[Posted August 6, 2009] Do you ever wonder whether you’re a voice crying in the wilderness? That you’re waxing eloquent without an audience? If a lawyer makes a statement and there’s nobody there to contradict him, is there an aggrieved party who can appeal?

Well, okay; the last one is a poor offshoot of an old spousal joke (“If a husband makes a statement in the forest, and his wife isn’t there to hear him, is he still wrong?”). But at least I don’t have to wonder about the first two questions. I can make a statement in one of my posts and know, to a moral certainty, that if I blow it, I will have volunteers who will cheerfully set me straight. For example, . . .

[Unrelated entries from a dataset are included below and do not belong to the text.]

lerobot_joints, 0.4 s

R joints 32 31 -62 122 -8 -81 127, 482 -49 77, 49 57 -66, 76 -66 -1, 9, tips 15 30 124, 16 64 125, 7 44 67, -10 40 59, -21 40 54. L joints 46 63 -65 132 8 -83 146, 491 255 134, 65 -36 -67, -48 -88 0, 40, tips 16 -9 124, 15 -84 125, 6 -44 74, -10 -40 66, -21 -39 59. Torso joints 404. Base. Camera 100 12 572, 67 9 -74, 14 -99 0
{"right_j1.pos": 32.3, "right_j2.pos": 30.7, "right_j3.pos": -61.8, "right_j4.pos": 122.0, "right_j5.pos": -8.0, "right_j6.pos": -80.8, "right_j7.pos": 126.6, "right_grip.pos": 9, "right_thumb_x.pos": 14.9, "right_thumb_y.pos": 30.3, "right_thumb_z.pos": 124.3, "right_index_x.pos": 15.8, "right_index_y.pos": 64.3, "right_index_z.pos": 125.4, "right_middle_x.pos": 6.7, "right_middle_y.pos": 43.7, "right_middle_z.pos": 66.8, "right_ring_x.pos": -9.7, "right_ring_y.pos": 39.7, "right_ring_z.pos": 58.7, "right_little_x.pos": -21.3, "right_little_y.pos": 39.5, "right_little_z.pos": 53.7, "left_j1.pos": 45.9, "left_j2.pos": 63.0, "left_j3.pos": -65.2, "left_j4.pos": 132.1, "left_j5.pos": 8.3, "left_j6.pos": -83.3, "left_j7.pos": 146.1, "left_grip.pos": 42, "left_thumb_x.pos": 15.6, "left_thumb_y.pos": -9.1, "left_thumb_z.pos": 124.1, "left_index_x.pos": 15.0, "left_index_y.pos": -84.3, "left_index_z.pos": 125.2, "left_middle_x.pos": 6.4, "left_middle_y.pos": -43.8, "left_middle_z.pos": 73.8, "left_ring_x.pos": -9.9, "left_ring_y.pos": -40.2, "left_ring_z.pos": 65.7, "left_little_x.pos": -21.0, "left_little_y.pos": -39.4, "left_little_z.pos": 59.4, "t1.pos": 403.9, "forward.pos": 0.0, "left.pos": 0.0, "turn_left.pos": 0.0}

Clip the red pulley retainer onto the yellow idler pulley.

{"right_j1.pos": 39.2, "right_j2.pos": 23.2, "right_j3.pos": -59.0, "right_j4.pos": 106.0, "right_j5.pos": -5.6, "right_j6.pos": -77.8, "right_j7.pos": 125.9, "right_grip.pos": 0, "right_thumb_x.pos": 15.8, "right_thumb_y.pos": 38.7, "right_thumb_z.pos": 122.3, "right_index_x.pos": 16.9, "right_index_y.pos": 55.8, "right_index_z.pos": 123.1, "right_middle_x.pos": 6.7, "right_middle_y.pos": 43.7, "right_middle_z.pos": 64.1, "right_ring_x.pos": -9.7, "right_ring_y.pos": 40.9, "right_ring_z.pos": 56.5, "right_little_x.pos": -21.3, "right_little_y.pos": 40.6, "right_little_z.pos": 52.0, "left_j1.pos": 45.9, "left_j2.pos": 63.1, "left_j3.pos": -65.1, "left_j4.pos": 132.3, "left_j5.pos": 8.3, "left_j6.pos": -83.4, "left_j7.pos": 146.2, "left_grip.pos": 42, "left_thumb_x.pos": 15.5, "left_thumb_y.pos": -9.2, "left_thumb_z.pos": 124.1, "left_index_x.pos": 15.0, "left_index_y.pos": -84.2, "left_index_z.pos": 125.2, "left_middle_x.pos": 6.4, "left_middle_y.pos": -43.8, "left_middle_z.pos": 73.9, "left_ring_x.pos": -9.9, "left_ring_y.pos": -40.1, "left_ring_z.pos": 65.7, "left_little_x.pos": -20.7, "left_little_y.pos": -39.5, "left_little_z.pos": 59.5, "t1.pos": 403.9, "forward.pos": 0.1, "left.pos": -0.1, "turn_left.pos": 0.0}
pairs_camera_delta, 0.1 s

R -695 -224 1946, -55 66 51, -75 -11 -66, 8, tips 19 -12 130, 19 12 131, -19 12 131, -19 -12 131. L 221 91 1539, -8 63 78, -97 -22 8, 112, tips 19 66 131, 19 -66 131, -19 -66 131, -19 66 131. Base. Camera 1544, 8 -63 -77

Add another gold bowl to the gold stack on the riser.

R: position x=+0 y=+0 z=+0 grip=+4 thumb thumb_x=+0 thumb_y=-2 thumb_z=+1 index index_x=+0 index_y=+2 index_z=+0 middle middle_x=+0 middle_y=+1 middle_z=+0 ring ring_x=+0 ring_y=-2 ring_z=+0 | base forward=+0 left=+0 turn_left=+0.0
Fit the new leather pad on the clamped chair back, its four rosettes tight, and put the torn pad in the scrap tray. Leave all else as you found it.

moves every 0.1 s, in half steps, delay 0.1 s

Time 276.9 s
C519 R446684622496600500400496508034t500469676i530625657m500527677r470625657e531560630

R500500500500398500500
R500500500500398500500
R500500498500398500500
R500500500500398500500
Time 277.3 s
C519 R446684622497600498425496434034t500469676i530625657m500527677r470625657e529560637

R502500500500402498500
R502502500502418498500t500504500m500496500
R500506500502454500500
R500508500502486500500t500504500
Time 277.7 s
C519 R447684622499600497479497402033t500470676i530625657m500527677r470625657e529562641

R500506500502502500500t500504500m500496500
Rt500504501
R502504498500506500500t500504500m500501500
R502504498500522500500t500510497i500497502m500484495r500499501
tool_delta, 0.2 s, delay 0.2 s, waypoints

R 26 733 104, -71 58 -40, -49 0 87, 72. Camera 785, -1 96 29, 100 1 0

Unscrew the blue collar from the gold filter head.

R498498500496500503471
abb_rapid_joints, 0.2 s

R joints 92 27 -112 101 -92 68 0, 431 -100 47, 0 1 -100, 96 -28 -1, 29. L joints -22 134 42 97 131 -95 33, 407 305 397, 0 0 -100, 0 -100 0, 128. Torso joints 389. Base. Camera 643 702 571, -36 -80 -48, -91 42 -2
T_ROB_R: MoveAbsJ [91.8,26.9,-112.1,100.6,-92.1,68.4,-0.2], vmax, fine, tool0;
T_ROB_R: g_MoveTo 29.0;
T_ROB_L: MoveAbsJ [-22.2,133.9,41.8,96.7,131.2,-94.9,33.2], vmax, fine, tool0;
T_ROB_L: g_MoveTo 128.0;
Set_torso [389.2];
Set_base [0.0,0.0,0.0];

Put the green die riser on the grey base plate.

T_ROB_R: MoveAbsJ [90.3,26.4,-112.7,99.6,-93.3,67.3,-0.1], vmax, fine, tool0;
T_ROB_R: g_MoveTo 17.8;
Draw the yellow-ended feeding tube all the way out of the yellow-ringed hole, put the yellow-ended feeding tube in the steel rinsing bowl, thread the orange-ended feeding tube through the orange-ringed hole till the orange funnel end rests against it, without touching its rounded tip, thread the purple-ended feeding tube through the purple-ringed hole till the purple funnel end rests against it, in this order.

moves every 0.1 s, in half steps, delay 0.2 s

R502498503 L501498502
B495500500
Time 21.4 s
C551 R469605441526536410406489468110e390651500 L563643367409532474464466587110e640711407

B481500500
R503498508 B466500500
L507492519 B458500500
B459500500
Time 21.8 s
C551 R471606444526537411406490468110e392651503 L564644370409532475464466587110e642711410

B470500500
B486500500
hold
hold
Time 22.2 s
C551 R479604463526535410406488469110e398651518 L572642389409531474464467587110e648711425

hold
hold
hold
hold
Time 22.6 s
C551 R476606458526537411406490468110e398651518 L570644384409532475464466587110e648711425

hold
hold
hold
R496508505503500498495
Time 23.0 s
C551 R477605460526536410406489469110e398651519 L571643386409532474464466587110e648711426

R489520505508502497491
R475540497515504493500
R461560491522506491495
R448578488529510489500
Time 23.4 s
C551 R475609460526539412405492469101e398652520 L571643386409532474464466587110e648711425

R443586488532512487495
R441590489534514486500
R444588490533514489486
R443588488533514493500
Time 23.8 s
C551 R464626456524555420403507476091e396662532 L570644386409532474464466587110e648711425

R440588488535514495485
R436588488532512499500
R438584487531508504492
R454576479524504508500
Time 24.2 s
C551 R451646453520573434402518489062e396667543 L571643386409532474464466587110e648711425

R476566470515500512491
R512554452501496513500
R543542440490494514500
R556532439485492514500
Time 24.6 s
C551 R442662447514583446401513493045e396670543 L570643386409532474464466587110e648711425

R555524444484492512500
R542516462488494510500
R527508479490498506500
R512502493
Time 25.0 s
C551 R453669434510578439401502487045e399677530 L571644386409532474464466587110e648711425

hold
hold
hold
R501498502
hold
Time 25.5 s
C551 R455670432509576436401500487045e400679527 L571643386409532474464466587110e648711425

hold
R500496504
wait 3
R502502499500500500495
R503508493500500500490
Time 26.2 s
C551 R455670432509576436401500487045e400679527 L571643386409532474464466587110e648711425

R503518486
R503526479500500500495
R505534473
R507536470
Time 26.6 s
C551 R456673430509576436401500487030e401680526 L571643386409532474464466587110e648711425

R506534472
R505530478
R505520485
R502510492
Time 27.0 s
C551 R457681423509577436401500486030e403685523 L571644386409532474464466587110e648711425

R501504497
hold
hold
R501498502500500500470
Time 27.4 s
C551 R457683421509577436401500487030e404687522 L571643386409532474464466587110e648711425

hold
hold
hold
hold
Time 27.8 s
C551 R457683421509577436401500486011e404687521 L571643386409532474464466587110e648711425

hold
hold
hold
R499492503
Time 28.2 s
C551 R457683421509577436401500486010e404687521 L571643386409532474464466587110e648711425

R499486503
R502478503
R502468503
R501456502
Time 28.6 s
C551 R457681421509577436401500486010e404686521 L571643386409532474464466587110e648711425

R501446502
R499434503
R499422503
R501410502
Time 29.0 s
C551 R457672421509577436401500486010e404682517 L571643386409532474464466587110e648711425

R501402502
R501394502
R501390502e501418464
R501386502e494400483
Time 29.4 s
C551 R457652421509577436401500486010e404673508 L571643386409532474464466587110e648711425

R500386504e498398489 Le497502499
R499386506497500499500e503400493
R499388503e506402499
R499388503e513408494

On Tuesday, I posted analysis of the Court of Appeals’ ruling in a domestic relations case, de Haan v. de Haan. In that case, a divorcing couple (can you still call them a couple by that point, I wonder?) secured the appointment of a judge pro tempore to adjudicate their entire case. Based on four factors, I leapt to the conclusion that the docket up there must have reached new heights, or maybe depths, of backlog. If people have to step outside the formal judiciary to get the attention of a decisionmaker, things must be pretty bad up in the State of Northern Virginia.

Turns out I may have been a tad hasty, according to more than one note I got in response. Here, in my feeble defense, are my four factors:

1. I had barely heard of the use of judges pro tem before this case came down the day before yesterday. But it turns out that it isn’t all that uncommon, especially in domestic relations cases. The two most prominent ADR providers in Virginia (see here and here) specifically hold themselves out for this very function, among others.

2. The pro tem statute only authorizes the use of such judges in two circumstances: “. . . when the judge of the court is disqualified or unable for any reason” to handle the case. I assumed that that meant you would need a docket crisis (in the absence of a recusal) in order to use such a judge. In practice, it doesn’t work like that; busy trial courts are usually only too happy to have the help, so having two willing participants is usually enough to secure the appointment of the judge pro tem.

3. Over time, I have heard grumbling by lawyers up in Northern Virginia about having to deal with the intricacies of the Fairfax Circuit docket system, which I accordingly termed arcane. That’s a swell word from a wordsmith’s perspective, but it was probably unduly pejorative in this context. Fairfax is, of course, a whopping jurisdiction, and if that court used the relatively-informal motions-docketing procedures employed down here in Virginia Beach, the court could drown on motions day. I need to cut those guys some slack.

4. (Here’s the best one I’ve got.) “The parties agreed to employ a judge pro tempore to adjudicate certain areas more rapidly than they would otherwise be heard under the circuit court scheduling system.” There you have it; that’s from page 2 of Judge Haley’s opinion in the case, and I accepted the statement without questioning it. (Hey, if I sat down to fact-check each and every statement recited in every judicial opinion, I might get my case analyses out within a year and a half of the date of release. Let me know if you’re okay with a timetable like that.) Well, in his defense, his honor might also have been misled by the first three factors that led me astray.

In truth, the Fairfax system worked in this case with impressive speed. Mrs. de Haan filed her divorce petition on March 28, 2008. Two weeks later, the court set a trial date for the primary issues in the case (most importantly, custody) for April 30. I have done the math for you, my loyal readers; that’s 33 days from suit filing to trial date. In some trial courts with which I’m familiar, you can’t get a hearing on a motion, much less a trial, that quickly.

My thanks go out to those of my readers (and they will remain anonymous) who wrote to me to point out the folly of my prior words.